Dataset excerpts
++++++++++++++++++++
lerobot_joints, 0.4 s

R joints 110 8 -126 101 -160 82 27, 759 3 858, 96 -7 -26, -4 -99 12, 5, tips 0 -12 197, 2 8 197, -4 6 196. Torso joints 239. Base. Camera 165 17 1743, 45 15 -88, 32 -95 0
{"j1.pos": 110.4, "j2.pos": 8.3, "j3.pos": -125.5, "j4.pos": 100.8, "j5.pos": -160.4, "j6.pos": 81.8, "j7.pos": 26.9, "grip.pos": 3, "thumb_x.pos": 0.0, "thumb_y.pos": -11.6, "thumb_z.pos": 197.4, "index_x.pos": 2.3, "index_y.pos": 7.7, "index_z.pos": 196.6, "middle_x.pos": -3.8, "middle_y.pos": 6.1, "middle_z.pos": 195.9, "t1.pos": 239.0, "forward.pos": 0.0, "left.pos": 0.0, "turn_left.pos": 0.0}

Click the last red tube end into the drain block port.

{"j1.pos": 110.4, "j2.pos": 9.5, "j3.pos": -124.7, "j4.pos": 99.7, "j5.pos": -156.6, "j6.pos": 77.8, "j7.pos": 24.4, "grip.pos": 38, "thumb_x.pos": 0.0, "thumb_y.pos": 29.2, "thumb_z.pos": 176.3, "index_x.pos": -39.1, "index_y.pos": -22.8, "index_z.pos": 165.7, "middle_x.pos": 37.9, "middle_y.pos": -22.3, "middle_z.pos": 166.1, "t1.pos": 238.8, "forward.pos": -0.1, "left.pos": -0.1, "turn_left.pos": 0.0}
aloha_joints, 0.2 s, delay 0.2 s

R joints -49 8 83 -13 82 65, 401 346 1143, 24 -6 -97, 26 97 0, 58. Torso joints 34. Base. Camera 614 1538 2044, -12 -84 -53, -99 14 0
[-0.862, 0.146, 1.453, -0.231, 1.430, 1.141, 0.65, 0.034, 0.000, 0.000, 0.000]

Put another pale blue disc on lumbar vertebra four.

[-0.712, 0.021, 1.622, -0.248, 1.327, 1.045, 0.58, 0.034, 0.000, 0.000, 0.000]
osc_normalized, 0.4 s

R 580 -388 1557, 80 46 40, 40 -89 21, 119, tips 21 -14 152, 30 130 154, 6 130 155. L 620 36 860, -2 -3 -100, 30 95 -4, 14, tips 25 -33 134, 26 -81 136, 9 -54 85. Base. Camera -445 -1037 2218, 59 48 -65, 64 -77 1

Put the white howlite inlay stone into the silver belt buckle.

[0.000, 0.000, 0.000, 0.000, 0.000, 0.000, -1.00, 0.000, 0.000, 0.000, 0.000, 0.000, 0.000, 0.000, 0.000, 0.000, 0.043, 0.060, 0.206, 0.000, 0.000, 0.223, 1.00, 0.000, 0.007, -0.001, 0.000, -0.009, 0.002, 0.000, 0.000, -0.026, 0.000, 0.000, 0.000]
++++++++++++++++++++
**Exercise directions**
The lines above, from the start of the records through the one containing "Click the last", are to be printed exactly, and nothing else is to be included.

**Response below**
lerobot_joints, 0.4 s

R joints 110 8 -126 101 -160 82 27, 759 3 858, 96 -7 -26, -4 -99 12, 5, tips 0 -12 197, 2 8 197, -4 6 196. Torso joints 239. Base. Camera 165 17 1743, 45 15 -88, 32 -95 0
{"j1.pos": 110.4, "j2.pos": 8.3, "j3.pos": -125.5, "j4.pos": 100.8, "j5.pos": -160.4, "j6.pos": 81.8, "j7.pos": 26.9, "grip.pos": 3, "thumb_x.pos": 0.0, "thumb_y.pos": -11.6, "thumb_z.pos": 197.4, "index_x.pos": 2.3, "index_y.pos": 7.7, "index_z.pos": 196.6, "middle_x.pos": -3.8, "middle_y.pos": 6.1, "middle_z.pos": 195.9, "t1.pos": 239.0, "forward.pos": 0.0, "left.pos": 0.0, "turn_left.pos": 0.0}

Click the last red tube end into the drain block port.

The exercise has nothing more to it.